Dabo Li
Contributing Writer

 

Linda Martín Alcoff, invitee for the Philosophy Department’s Ninth Lindner Lecture in Ethics, will speak on the future of whiteness at the College next week.

Originally from Panama, Martín Alcoff now lives in Brooklyn, New York. She holds degrees from Georgia State University (B.A. and M.A.) and Brown University (Ph.D.)and served as President of the American Philosophical Association, Eastern Division, in 2012-2013. Her writings have focused on social identity and race, epistemology and politics, sexual violence and theory such as Foucault and Dussel and Latino issues in philosophy. Martín Alcoff was named the Distinguished Woman in Philosophy for 2005 by the Society for Women in Philosophy; the following year she was named one of the 100 Most Influential Hispanics in the United States by Hispanic Business magazine.

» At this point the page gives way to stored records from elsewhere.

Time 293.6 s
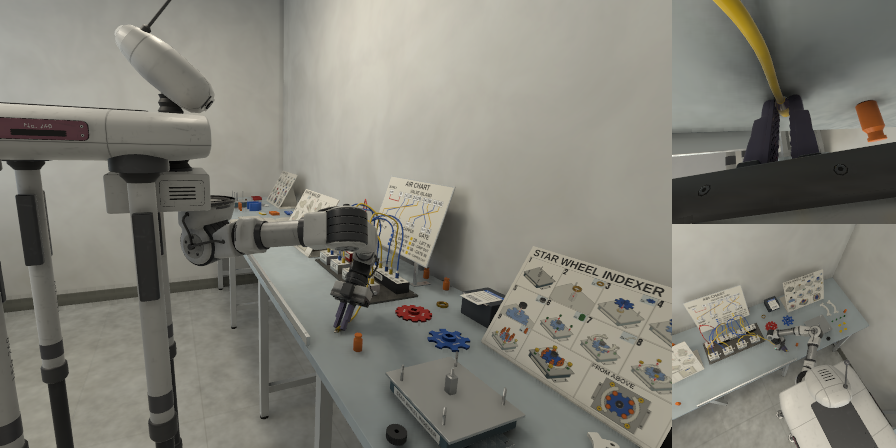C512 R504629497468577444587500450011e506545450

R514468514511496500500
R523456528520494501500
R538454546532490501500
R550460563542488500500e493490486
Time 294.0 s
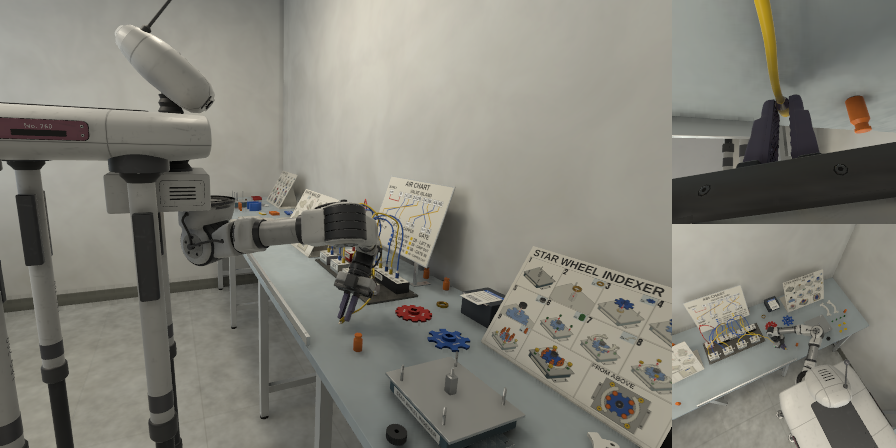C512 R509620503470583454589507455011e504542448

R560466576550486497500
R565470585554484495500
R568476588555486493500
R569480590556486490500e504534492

Martín Alcoff’s talk will offer philosophical perspectives discussed in her upcoming book, The Future of Whiteness, to be published by Palgrave Publishers in 2015. According to Martín Alcoff, the U.S. will become a majority nonwhite country in 2042.

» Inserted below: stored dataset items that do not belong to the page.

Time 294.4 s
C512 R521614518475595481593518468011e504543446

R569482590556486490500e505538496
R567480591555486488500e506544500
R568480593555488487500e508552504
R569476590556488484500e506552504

“It [the book] offers a theory about social identities in general and whiteness in particular and looks at the relationship between white identity and white supremacy,” said Martín Alcoff. “I argue that a great deal of what we see in the national news is actually about this — a sturm und drang [storm and stress] caused by white apprehension.”

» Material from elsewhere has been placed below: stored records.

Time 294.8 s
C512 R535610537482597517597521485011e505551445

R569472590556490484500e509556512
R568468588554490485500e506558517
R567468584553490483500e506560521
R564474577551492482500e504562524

If you are interested in learning about the philosophy of philosophy, you should attend Martín Alcoff’s lecture. She writes on her website, http://alcoff.com, “Despite how much I have loved philosophy, I have often felt an extreme alienation from most of it, and that my lifeworld is invisible to the world of public discourse and absent from the canonical tradition.” She adds, “But, still naive, I have felt this to be all the more reason to stay in the field, to try and communicate and justify my perceptions, and to critique the false universalism of philosophies which are almost always based on culturally limited intuitions.”